The cost of special status

Beyond the distribution problem, what happens to your thinking when skills get special status?

When a framework has a prominent /skills folder, it becomes the default answer to everything. Need to handle a new task? Write a skill. Agent producing inconsistent output? Write a better skill. Complex multi-step workflow? Chain three skills together. The /skills become the golden hammer, and every problem starts looking like a nail.

Meanwhile, approaches that would actually work better for the problem at hand get ignored. Research on few-shot prompting shows that for formatting, classification, and pattern-matching tasks, a handful of well-chosen examples in the prompt can steer model behavior more effectively than lengthy procedural instructions — though for complex reasoning tasks, the picture is different and more structured guidance helps. Sometimes the answer is a short script that does the job deterministically, instead of wasting tokens with a prompt that might get the math wrong. Sometimes a state machine controlling the flow through code is safer than letting an agent reason its way through a sequence.

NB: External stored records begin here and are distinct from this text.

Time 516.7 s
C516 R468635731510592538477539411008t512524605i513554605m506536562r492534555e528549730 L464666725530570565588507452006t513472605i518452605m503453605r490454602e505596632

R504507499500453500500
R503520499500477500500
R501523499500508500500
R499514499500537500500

The irony is that the more skills you load into an agent, the worse it actually performs. Research on skill selection shows that accuracy degrades non-linearly as library size grows, following a phase transition: performance stays high below a critical threshold, then drops sharply. A recent benchmark studying skill utility under realistic conditions found that performance gains from skills degrade consistently as settings become more challenging, with pass rates approaching no-skill baselines in the hardest scenarios.

Beyond playbooks

Step-by-step instructions for how to execute something are useful for consistency and reliability. But it’s one shape among many. An ontology teaches the agent how your domain works — relationships, terminology and logic — so the agent can extract the knowledge from the information. A golden set gives it examples of what good output looks like, so it matches your style and quality bar without needing to be told the rules. An anti-pattern catalog teaches it what to avoid, so it doesn’t repeat historical mistakes. A decision tree gives it diagnostic structure for faster problem-solving. Metacognitive instructions teach the agent how to regulate its own reasoning — when to stop, when to ask, when to doubt itself.

There are more, and the right ones depend on your project. When “skill” becomes the default primitive, all of these get flattened into playbooks. You end up writing step-by-step instructions for things that would be better expressed as examples, or cramming domain knowledge into a suboptimal procedural format. Promoting one pattern to a special status downgrades the rest.

Keep it simple

So what do these knowledge patterns actually need? Progressive disclosure and plain Markdown.

Write your playbooks, ontologies, golden sets — whatever pattern fits — as documentation. Write an index that describes what each file does. Point your agent to the index at boot time via whatever config file it supports. It can even be nested, even cyclic.

Your knowledge files work everywhere now. Claude, Codex, Copilot, or any other player. They can all read Markdown. No vendor lock-in.

And distribution gets simpler too. Since your knowledge is plain files, it travels through the same channels your code already uses. It can be either a shared Git repo referenced as a submodule across projects, an npm or pip package that bundles knowledge files alongside code, version-locked so they update together; or a shared folder in a monorepo. You can even serve them through MCP resources, which — despite their limitations — have one decisive advantage: they’re a standard, and they don’t require terminal access. Terminal access raises security considerations that matter in enterprise settings, and plenty of agents don’t support it.

What you lose

You do lose one thing: the /do-that-thing shortcut. Direct invocation by name, which is a real convenience.

However MCP prompts can give you the same thing. And if you still want skill files in a framework that supports them, write thin ones — three lines of config that point to the shared Markdown file. The skill becomes simple bookmark. The knowledge stays portable, and the substance lives in plain text where any agent can reach it.